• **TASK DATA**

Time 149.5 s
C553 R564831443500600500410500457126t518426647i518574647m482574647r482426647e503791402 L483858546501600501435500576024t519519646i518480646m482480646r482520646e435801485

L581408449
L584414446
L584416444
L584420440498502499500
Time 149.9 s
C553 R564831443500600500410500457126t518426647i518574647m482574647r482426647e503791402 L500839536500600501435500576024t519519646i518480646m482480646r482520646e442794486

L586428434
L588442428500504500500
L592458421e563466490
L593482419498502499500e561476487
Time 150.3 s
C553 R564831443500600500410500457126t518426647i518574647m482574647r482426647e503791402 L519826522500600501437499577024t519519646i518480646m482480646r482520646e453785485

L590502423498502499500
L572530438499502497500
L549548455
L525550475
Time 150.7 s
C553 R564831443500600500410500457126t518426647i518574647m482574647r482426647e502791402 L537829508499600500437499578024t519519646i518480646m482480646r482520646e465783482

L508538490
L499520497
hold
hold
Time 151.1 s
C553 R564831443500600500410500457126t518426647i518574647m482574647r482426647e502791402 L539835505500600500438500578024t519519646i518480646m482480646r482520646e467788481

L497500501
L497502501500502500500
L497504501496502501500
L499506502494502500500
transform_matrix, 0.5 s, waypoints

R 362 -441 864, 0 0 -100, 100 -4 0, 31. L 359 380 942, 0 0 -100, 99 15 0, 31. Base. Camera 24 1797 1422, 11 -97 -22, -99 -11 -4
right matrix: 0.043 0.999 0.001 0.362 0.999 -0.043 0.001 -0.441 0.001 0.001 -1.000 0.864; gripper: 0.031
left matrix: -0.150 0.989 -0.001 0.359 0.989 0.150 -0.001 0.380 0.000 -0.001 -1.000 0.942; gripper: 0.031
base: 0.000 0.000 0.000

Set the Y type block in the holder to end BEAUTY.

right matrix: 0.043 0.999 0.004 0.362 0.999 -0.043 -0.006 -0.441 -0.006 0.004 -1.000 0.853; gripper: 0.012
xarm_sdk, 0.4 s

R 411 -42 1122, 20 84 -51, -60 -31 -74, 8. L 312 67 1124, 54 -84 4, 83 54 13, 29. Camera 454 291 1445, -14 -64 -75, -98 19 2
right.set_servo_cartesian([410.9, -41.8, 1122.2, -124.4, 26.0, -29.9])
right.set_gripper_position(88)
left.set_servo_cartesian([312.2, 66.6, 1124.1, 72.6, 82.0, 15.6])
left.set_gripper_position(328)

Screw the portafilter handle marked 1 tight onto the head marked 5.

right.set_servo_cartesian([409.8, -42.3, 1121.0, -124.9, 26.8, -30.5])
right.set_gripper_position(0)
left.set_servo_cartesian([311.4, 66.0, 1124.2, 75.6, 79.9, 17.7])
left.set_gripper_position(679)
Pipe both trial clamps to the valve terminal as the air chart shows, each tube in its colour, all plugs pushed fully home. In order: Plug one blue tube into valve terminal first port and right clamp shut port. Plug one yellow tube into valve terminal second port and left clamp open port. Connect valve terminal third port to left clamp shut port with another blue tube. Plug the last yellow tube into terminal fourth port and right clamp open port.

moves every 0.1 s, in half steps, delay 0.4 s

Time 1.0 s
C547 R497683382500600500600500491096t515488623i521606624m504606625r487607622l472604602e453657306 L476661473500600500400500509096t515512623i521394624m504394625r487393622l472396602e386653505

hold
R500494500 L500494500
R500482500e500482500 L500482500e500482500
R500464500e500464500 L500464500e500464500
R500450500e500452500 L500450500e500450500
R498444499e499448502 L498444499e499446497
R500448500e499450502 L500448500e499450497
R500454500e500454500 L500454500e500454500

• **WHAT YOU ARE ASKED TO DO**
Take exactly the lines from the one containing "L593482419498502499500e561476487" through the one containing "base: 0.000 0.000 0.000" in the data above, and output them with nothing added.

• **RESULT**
L593482419498502499500e561476487
Time 150.3 s
C553 R564831443500600500410500457126t518426647i518574647m482574647r482426647e503791402 L519826522500600501437499577024t519519646i518480646m482480646r482520646e453785485

L590502423498502499500
L572530438499502497500
L549548455
L525550475
Time 150.7 s
C553 R564831443500600500410500457126t518426647i518574647m482574647r482426647e502791402 L537829508499600500437499578024t519519646i518480646m482480646r482520646e465783482

L508538490
L499520497
hold
hold
Time 151.1 s
C553 R564831443500600500410500457126t518426647i518574647m482574647r482426647e502791402 L539835505500600500438500578024t519519646i518480646m482480646r482520646e467788481

L497500501
L497502501500502500500
L497504501496502501500
L499506502494502500500
transform_matrix, 0.5 s, waypoints

R 362 -441 864, 0 0 -100, 100 -4 0, 31. L 359 380 942, 0 0 -100, 99 15 0, 31. Base. Camera 24 1797 1422, 11 -97 -22, -99 -11 -4
right matrix: 0.043 0.999 0.001 0.362 0.999 -0.043 0.001 -0.441 0.001 0.001 -1.000 0.864; gripper: 0.031
left matrix: -0.150 0.989 -0.001 0.359 0.989 0.150 -0.001 0.380 0.000 -0.001 -1.000 0.942; gripper: 0.031
base: 0.000 0.000 0.000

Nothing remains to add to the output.